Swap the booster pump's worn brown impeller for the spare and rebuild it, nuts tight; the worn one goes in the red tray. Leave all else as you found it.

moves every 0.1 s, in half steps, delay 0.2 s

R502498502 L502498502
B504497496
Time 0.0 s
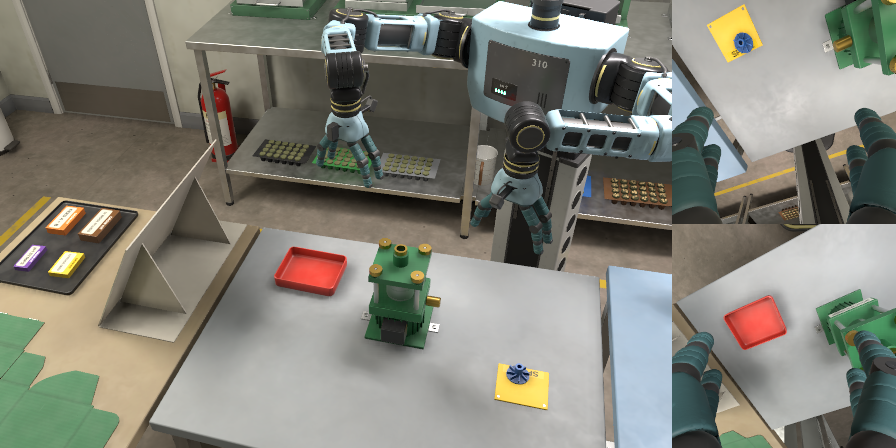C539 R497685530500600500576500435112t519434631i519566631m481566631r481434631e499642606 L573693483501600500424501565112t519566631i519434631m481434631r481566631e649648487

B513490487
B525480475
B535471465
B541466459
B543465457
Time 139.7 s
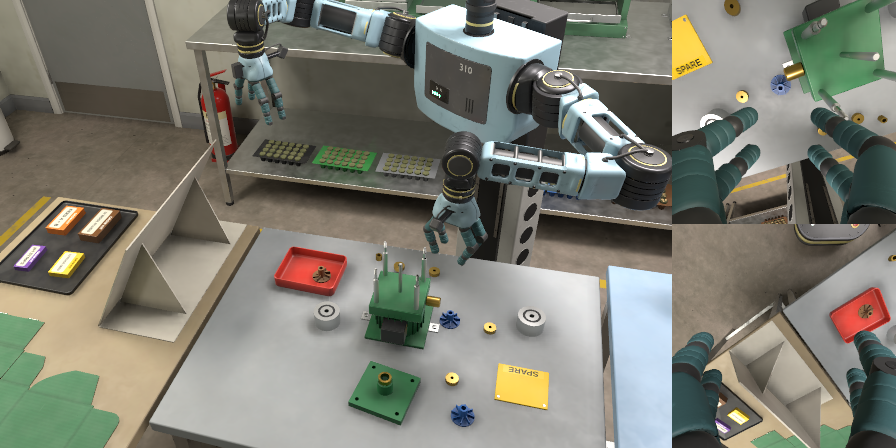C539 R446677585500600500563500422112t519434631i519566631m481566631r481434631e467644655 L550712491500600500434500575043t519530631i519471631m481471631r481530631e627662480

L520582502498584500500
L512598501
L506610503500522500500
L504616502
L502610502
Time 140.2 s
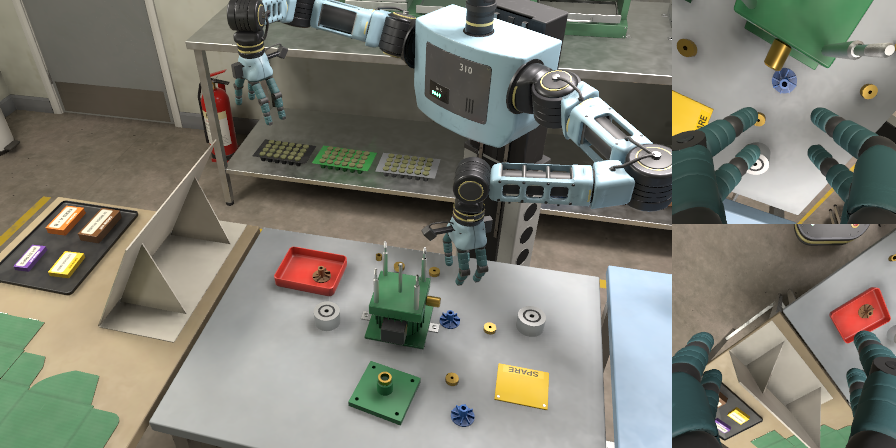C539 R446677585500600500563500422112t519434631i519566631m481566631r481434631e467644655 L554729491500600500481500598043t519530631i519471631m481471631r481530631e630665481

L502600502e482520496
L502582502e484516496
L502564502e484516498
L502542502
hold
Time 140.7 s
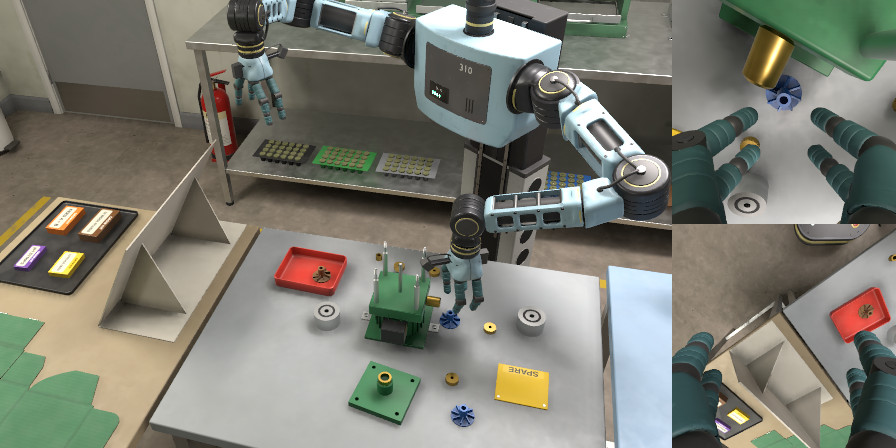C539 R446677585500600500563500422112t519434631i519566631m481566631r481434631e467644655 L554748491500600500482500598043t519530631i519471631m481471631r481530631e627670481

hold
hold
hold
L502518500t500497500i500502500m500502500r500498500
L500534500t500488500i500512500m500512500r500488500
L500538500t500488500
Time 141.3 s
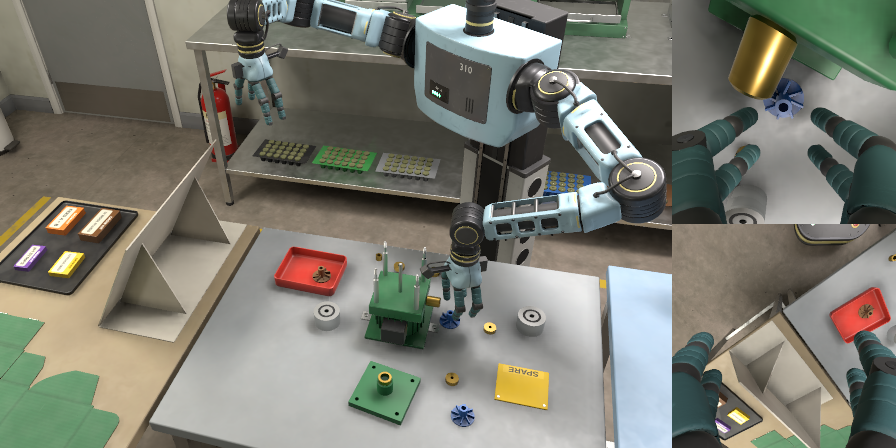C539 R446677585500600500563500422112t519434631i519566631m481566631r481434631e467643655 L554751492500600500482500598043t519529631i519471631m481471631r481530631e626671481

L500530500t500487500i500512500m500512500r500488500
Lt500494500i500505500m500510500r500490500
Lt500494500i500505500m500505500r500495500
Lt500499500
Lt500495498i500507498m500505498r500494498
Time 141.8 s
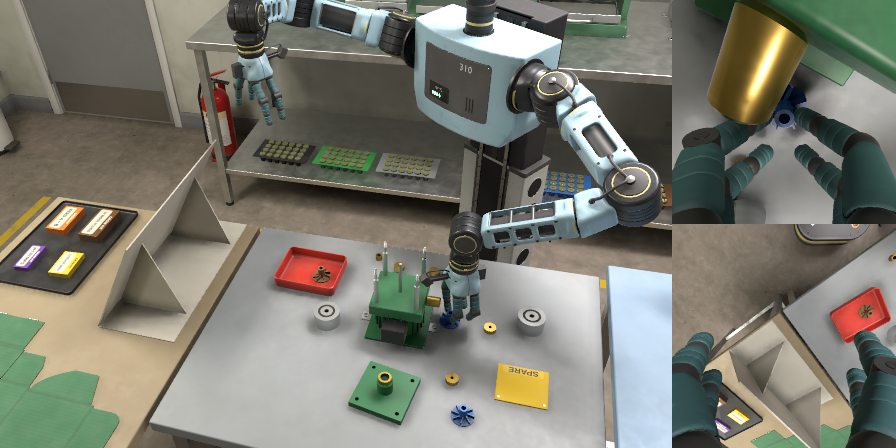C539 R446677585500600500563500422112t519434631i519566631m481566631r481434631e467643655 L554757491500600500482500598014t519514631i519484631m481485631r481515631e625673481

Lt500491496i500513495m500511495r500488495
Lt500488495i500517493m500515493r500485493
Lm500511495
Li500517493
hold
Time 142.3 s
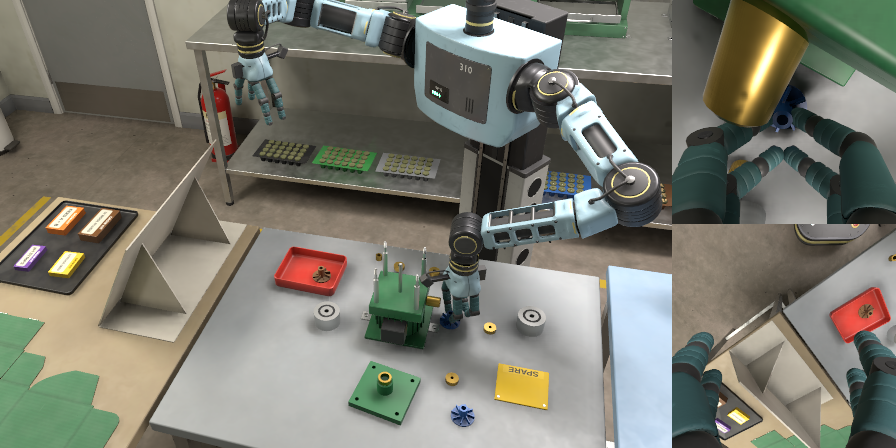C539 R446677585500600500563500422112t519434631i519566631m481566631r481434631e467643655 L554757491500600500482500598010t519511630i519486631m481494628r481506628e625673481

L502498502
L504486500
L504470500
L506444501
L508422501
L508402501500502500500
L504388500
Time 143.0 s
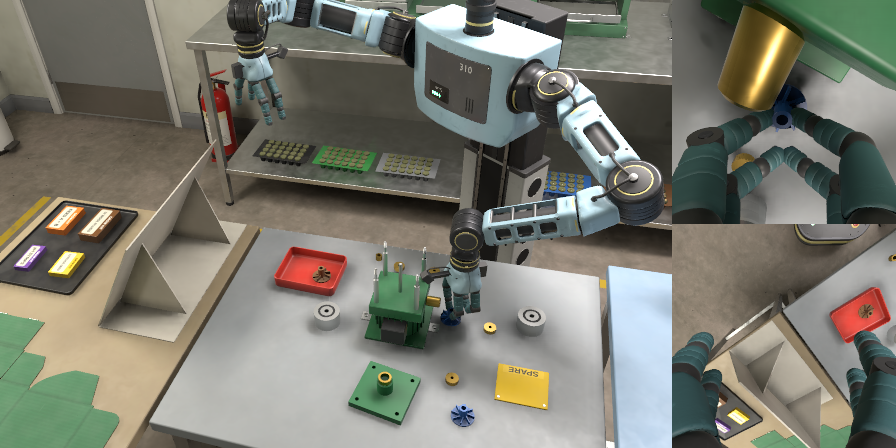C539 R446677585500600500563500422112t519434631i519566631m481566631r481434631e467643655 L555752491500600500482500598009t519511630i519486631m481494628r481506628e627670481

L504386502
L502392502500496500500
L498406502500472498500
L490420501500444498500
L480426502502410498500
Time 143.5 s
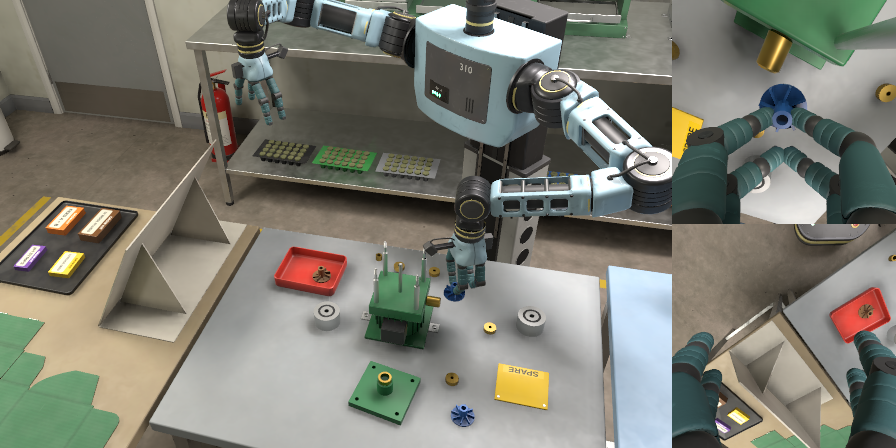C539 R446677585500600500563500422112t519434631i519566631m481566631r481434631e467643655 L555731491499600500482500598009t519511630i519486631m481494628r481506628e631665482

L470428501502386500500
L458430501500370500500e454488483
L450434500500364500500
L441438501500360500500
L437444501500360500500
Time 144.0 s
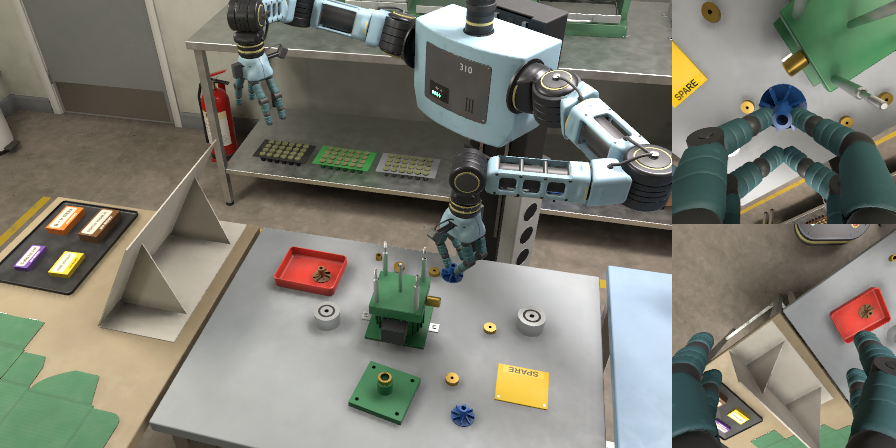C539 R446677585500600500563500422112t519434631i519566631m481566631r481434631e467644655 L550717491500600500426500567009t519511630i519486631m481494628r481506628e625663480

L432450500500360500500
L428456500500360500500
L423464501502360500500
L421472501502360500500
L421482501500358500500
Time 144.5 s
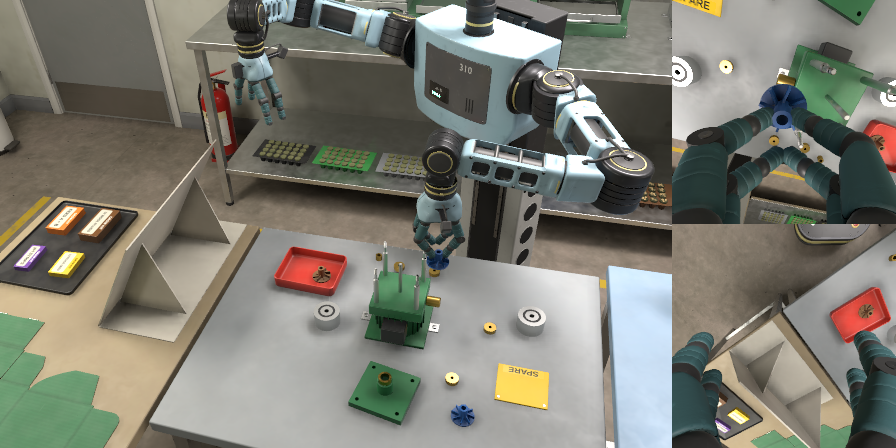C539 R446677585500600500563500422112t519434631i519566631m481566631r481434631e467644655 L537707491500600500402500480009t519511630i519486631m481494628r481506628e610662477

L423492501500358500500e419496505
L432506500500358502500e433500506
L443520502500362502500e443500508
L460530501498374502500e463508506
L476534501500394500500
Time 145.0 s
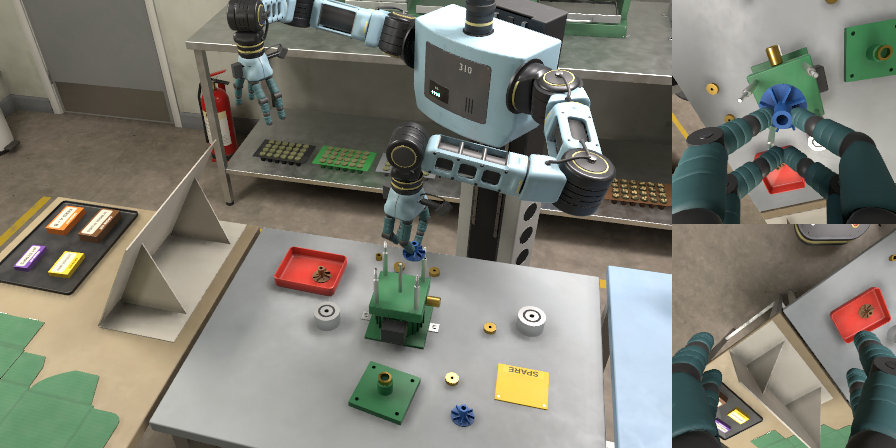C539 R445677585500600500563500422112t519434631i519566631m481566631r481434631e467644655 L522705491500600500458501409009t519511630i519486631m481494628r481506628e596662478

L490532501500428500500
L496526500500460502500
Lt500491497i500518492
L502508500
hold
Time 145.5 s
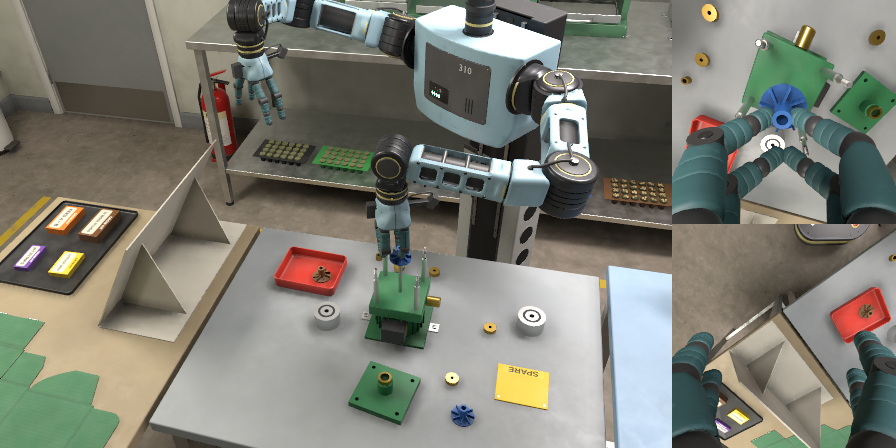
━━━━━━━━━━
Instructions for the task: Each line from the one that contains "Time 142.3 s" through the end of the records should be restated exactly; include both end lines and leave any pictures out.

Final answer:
Time 142.3 s
C539 R446677585500600500563500422112t519434631i519566631m481566631r481434631e467643655 L554757491500600500482500598010t519511630i519486631m481494628r481506628e625673481

L502498502
L504486500
L504470500
L506444501
L508422501
L508402501500502500500
L504388500
Time 143.0 s
C539 R446677585500600500563500422112t519434631i519566631m481566631r481434631e467643655 L555752491500600500482500598009t519511630i519486631m481494628r481506628e627670481

L504386502
L502392502500496500500
L498406502500472498500
L490420501500444498500
L480426502502410498500
Time 143.5 s
C539 R446677585500600500563500422112t519434631i519566631m481566631r481434631e467643655 L555731491499600500482500598009t519511630i519486631m481494628r481506628e631665482

L470428501502386500500
L458430501500370500500e454488483
L450434500500364500500
L441438501500360500500
L437444501500360500500
Time 144.0 s
C539 R446677585500600500563500422112t519434631i519566631m481566631r481434631e467644655 L550717491500600500426500567009t519511630i519486631m481494628r481506628e625663480

L432450500500360500500
L428456500500360500500
L423464501502360500500
L421472501502360500500
L421482501500358500500
Time 144.5 s
C539 R446677585500600500563500422112t519434631i519566631m481566631r481434631e467644655 L537707491500600500402500480009t519511630i519486631m481494628r481506628e610662477

L423492501500358500500e419496505
L432506500500358502500e433500506
L443520502500362502500e443500508
L460530501498374502500e463508506
L476534501500394500500
Time 145.0 s
C539 R445677585500600500563500422112t519434631i519566631m481566631r481434631e467644655 L522705491500600500458501409009t519511630i519486631m481494628r481506628e596662478

L490532501500428500500
L496526500500460502500
Lt500491497i500518492
L502508500
hold
Time 145.5 s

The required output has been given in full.